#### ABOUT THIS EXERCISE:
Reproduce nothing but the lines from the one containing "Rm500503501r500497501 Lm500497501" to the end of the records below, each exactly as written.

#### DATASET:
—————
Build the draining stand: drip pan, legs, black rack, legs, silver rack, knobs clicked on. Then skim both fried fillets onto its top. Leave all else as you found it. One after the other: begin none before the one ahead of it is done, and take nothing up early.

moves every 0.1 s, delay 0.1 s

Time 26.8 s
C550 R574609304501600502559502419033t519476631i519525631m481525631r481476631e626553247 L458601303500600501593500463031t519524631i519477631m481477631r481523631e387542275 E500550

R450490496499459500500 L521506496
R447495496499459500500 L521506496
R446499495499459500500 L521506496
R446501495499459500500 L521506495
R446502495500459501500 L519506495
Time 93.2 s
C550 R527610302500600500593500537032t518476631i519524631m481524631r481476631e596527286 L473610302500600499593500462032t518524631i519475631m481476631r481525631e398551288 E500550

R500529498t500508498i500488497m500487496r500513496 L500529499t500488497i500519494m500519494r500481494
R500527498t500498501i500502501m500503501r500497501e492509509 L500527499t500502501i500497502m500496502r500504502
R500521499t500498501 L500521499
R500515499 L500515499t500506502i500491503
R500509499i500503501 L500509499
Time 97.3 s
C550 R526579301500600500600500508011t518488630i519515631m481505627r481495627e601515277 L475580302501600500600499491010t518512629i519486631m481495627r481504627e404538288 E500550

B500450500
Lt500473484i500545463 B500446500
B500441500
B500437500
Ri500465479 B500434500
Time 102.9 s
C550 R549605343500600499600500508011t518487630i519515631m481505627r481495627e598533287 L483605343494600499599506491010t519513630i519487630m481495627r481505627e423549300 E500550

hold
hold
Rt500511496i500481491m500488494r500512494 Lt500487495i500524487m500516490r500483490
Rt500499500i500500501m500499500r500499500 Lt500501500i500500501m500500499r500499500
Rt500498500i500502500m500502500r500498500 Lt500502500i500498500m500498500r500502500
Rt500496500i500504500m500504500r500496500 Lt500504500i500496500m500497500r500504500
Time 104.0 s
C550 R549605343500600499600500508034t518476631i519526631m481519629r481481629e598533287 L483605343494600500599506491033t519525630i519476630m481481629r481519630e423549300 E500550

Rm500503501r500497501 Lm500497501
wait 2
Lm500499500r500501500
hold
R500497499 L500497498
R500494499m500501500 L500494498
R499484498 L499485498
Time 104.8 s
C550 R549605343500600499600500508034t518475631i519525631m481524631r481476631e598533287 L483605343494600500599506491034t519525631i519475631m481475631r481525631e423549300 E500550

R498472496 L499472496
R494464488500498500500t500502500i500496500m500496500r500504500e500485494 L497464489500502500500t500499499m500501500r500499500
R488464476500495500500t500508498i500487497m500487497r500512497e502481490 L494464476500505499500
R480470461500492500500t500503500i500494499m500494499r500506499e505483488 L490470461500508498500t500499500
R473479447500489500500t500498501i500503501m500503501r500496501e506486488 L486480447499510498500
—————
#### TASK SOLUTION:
Rm500503501r500497501 Lm500497501
wait 2
Lm500499500r500501500
hold
R500497499 L500497498
R500494499m500501500 L500494498
R499484498 L499485498
Time 104.8 s
C550 R549605343500600499600500508034t518475631i519525631m481524631r481476631e598533287 L483605343494600500599506491034t519525631i519475631m481475631r481525631e423549300 E500550

R498472496 L499472496
R494464488500498500500t500502500i500496500m500496500r500504500e500485494 L497464489500502500500t500499499m500501500r500499500
R488464476500495500500t500508498i500487497m500487497r500512497e502481490 L494464476500505499500
R480470461500492500500t500503500i500494499m500494499r500506499e505483488 L490470461500508498500t500499500
R473479447500489500500t500498501i500503501m500503501r500496501e506486488 L486480447499510498500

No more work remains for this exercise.